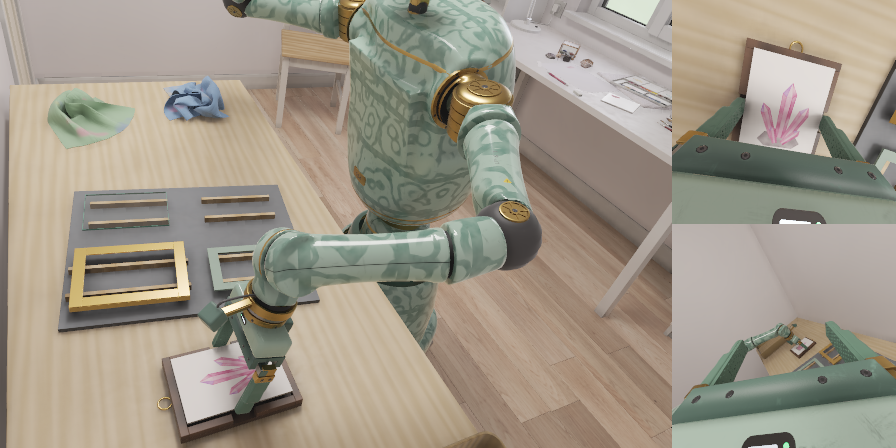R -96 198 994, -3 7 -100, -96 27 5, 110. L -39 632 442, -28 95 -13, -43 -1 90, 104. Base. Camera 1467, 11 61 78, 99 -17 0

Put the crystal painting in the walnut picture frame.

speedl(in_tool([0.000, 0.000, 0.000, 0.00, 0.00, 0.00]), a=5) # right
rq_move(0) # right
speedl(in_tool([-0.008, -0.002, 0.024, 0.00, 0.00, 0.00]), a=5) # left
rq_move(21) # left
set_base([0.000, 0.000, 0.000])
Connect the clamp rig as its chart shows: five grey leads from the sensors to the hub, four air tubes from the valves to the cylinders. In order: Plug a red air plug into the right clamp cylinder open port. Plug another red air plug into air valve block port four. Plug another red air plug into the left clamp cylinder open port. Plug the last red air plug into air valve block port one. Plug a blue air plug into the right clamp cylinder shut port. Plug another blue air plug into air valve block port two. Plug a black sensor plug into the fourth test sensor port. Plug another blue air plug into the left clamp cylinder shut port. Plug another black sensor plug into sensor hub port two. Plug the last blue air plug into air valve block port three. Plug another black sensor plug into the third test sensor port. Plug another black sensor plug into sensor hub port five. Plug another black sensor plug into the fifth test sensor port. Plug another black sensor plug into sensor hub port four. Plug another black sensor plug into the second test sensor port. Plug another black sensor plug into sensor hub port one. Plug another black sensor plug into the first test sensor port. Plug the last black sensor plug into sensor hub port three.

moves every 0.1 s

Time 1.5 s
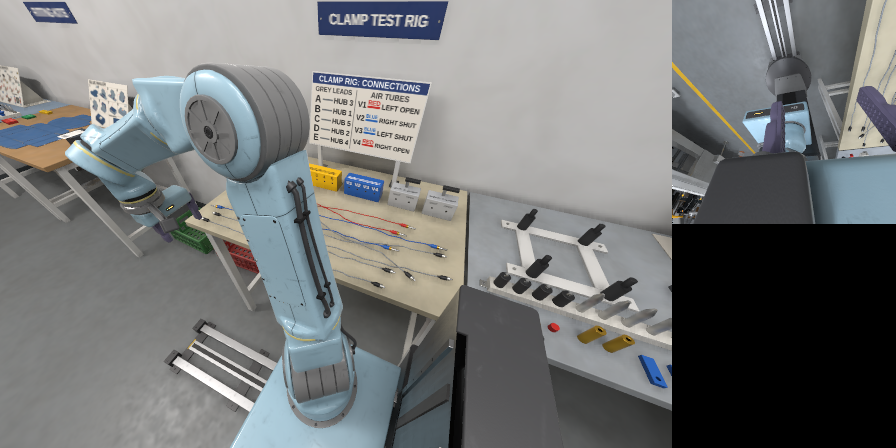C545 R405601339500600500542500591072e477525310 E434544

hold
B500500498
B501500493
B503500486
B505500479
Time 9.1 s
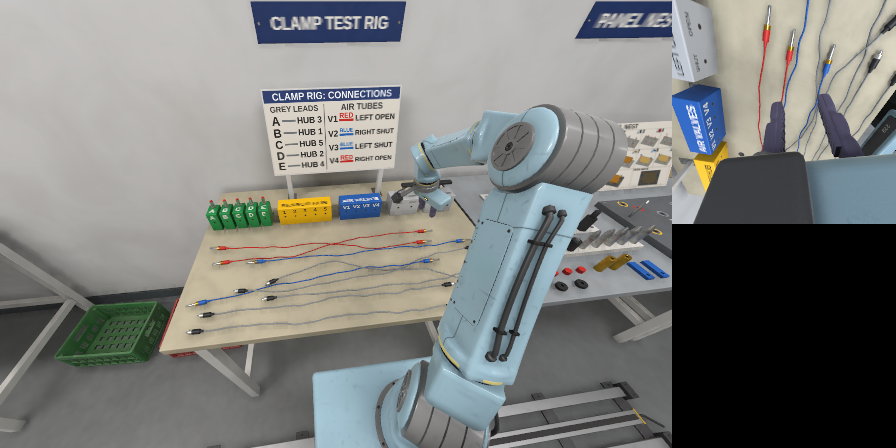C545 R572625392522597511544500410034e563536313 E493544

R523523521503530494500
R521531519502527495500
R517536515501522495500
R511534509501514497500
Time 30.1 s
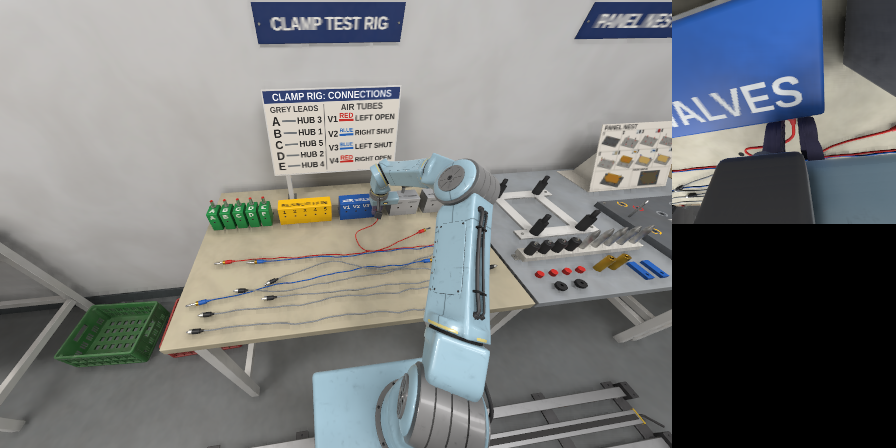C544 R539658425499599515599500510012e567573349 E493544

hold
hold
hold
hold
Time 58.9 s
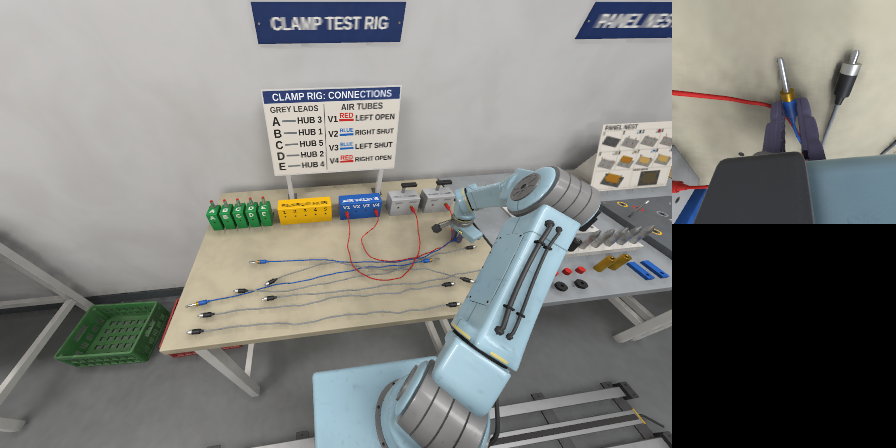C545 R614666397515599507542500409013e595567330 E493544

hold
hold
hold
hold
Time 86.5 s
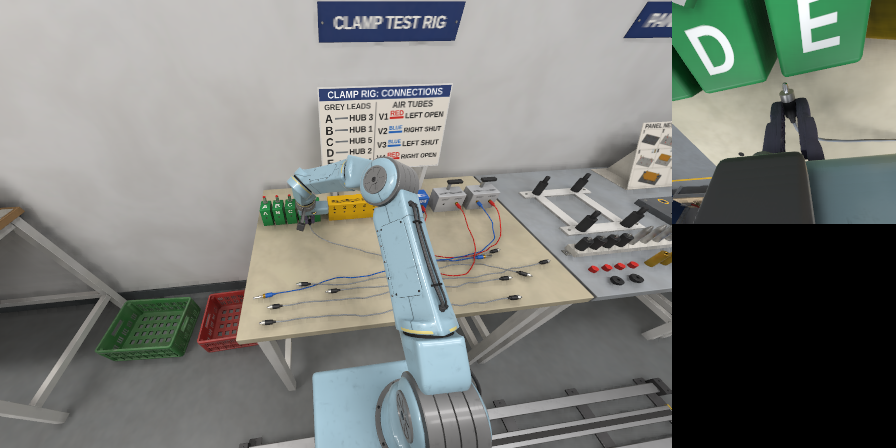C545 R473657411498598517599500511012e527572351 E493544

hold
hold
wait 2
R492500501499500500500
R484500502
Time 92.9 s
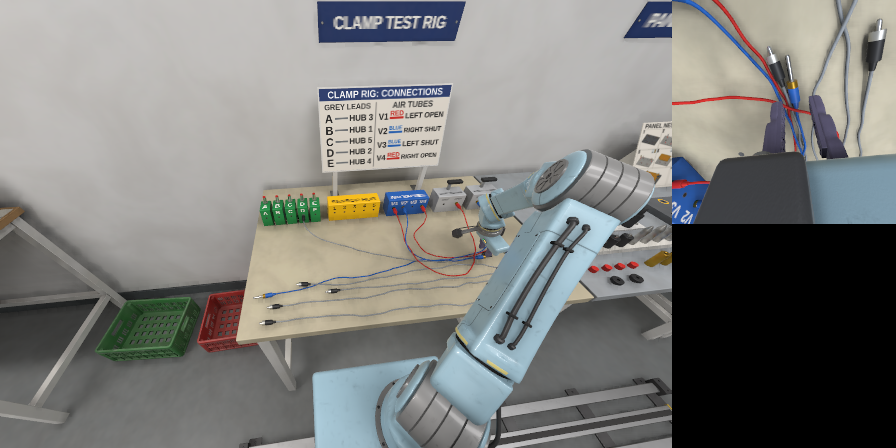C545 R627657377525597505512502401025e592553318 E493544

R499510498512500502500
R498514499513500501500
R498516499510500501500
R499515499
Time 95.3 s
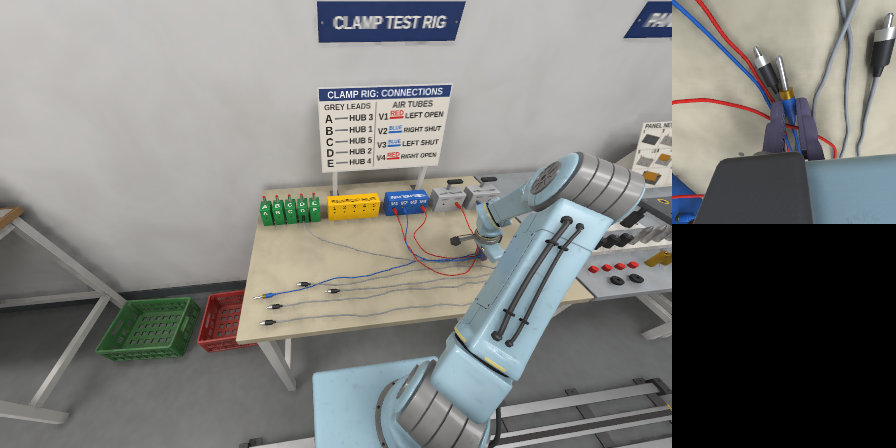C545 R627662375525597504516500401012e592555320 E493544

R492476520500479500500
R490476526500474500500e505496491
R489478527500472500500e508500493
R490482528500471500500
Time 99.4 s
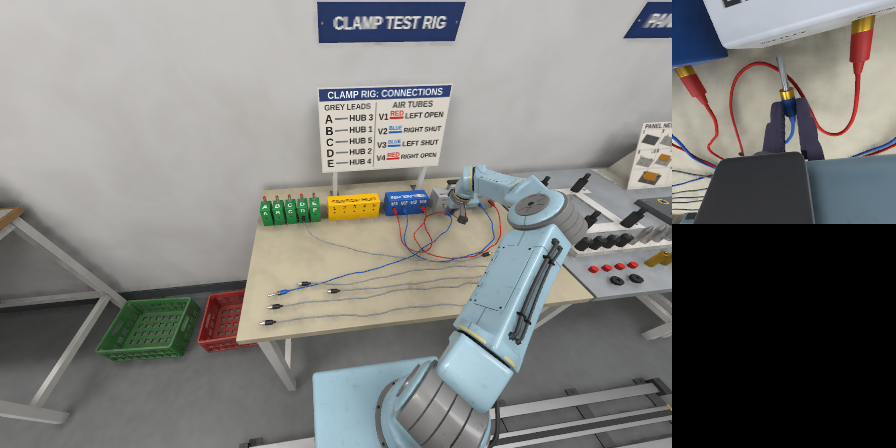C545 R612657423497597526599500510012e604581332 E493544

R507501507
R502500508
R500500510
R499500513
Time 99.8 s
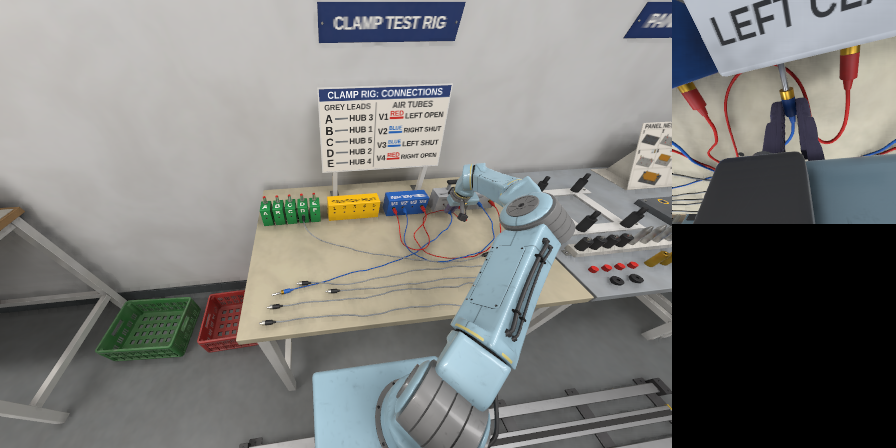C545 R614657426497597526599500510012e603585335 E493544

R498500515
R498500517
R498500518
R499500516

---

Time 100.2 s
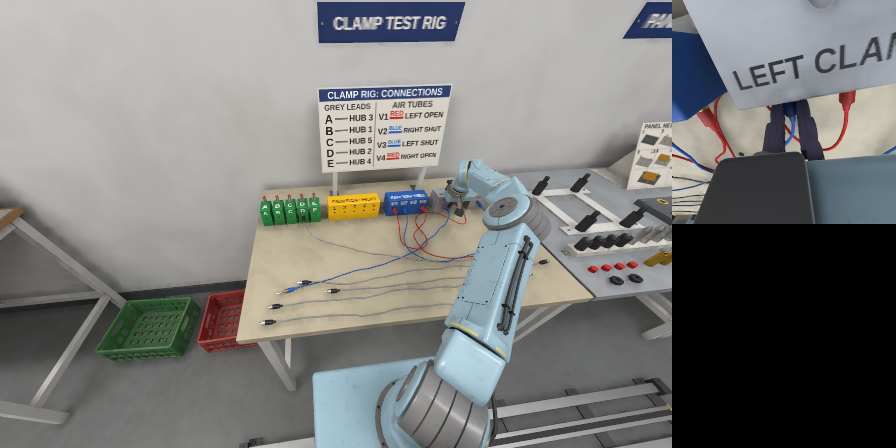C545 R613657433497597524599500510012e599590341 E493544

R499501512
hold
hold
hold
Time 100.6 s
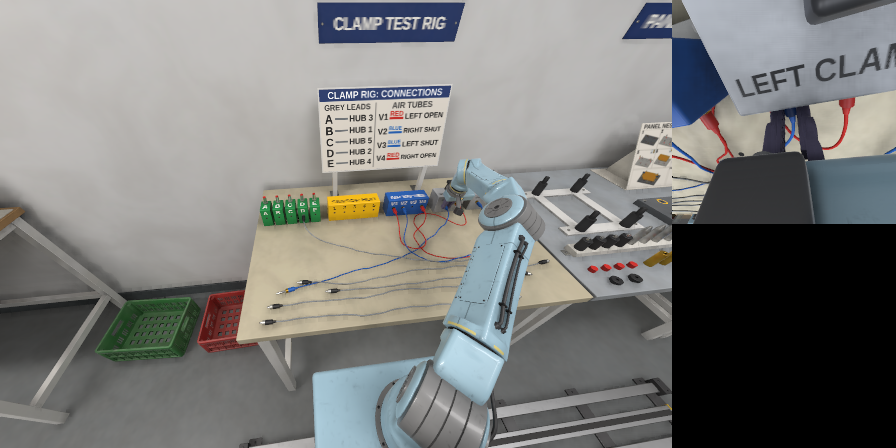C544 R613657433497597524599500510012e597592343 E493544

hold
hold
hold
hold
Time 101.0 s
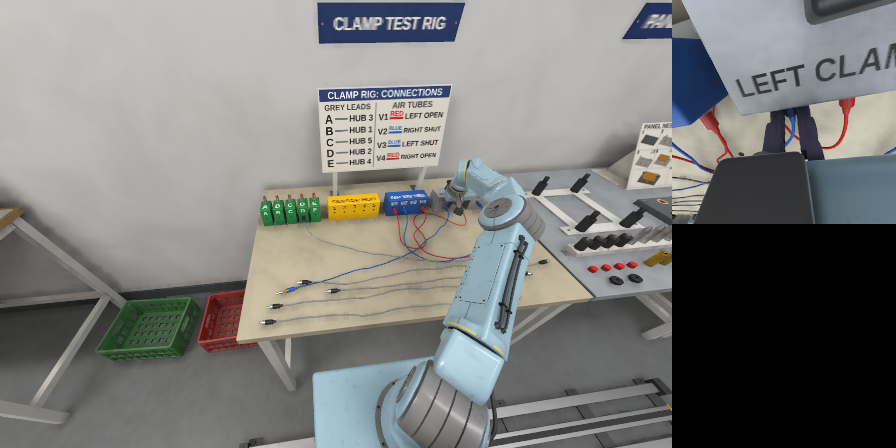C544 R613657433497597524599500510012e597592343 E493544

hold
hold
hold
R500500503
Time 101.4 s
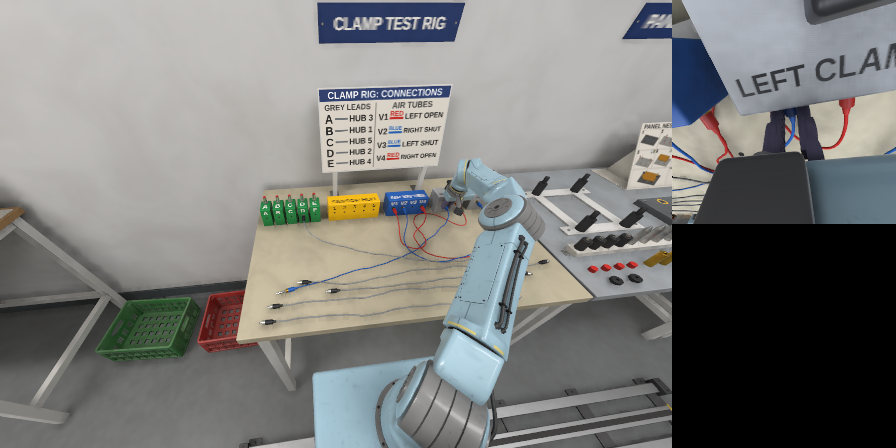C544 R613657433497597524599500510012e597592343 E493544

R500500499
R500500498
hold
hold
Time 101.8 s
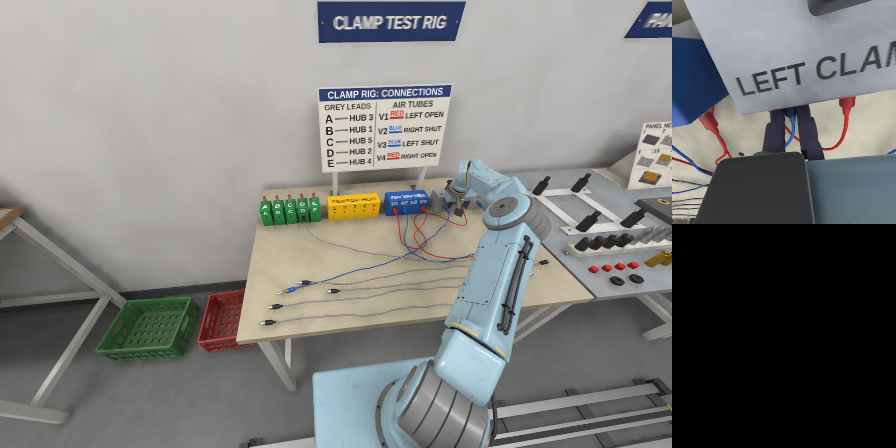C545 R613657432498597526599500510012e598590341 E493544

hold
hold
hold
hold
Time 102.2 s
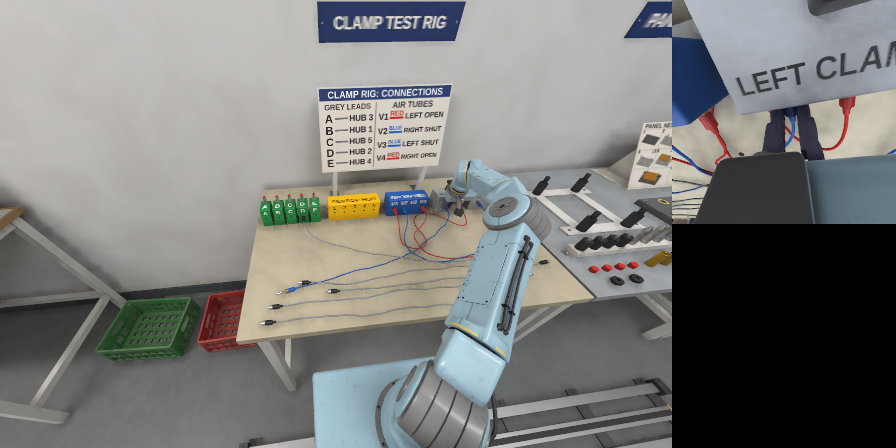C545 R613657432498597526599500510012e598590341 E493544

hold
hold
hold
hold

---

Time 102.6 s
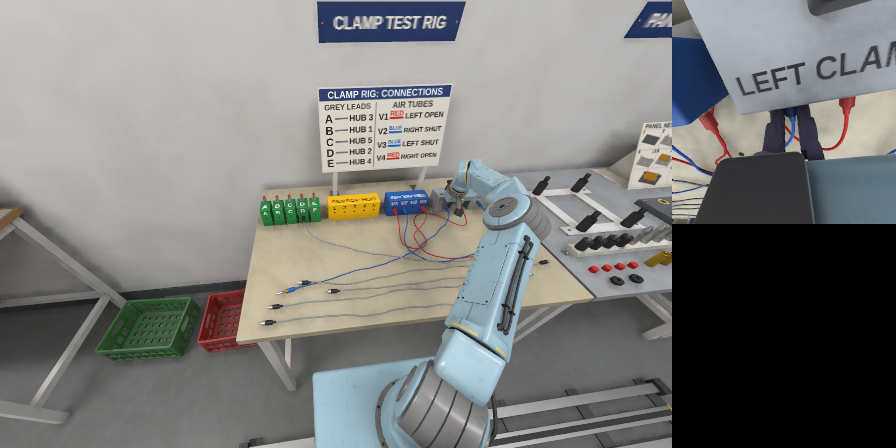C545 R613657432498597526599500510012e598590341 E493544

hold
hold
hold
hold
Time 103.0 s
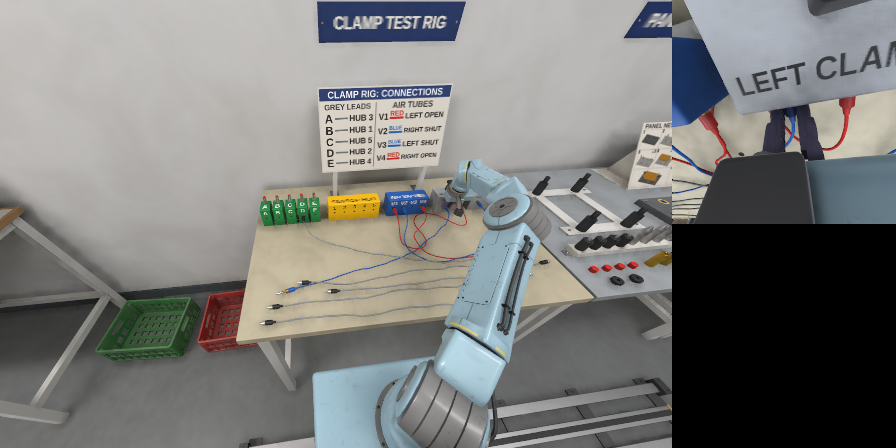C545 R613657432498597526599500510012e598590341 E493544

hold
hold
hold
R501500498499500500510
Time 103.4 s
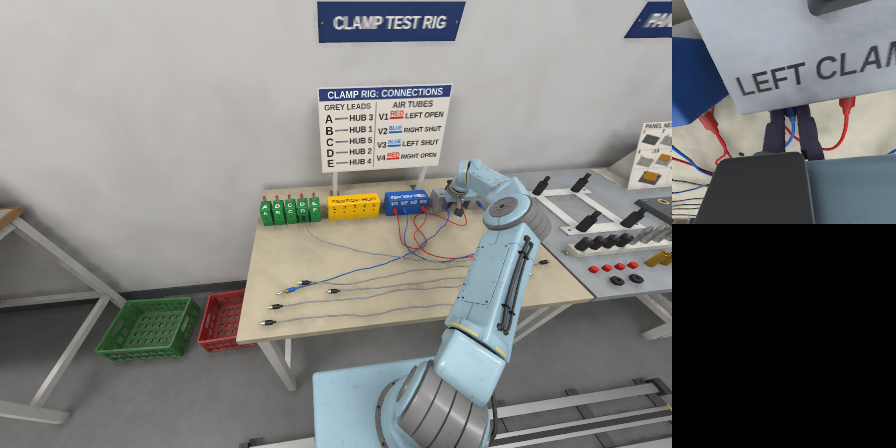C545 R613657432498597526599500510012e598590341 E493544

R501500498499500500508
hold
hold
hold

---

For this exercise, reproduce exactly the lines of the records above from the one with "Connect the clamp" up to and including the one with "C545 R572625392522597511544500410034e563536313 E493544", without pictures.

Connect the clamp rig as its chart shows: five grey leads from the sensors to the hub, four air tubes from the valves to the cylinders. In order: Plug a red air plug into the right clamp cylinder open port. Plug another red air plug into air valve block port four. Plug another red air plug into the left clamp cylinder open port. Plug the last red air plug into air valve block port one. Plug a blue air plug into the right clamp cylinder shut port. Plug another blue air plug into air valve block port two. Plug a black sensor plug into the fourth test sensor port. Plug another blue air plug into the left clamp cylinder shut port. Plug another black sensor plug into sensor hub port two. Plug the last blue air plug into air valve block port three. Plug another black sensor plug into the third test sensor port. Plug another black sensor plug into sensor hub port five. Plug another black sensor plug into the fifth test sensor port. Plug another black sensor plug into sensor hub port four. Plug another black sensor plug into the second test sensor port. Plug another black sensor plug into sensor hub port one. Plug another black sensor plug into the first test sensor port. Plug the last black sensor plug into sensor hub port three.

moves every 0.1 s

Time 1.5 s
C545 R405601339500600500542500591072e477525310 E434544

hold
B500500498
B501500493
B503500486
B505500479
Time 9.1 s
C545 R572625392522597511544500410034e563536313 E493544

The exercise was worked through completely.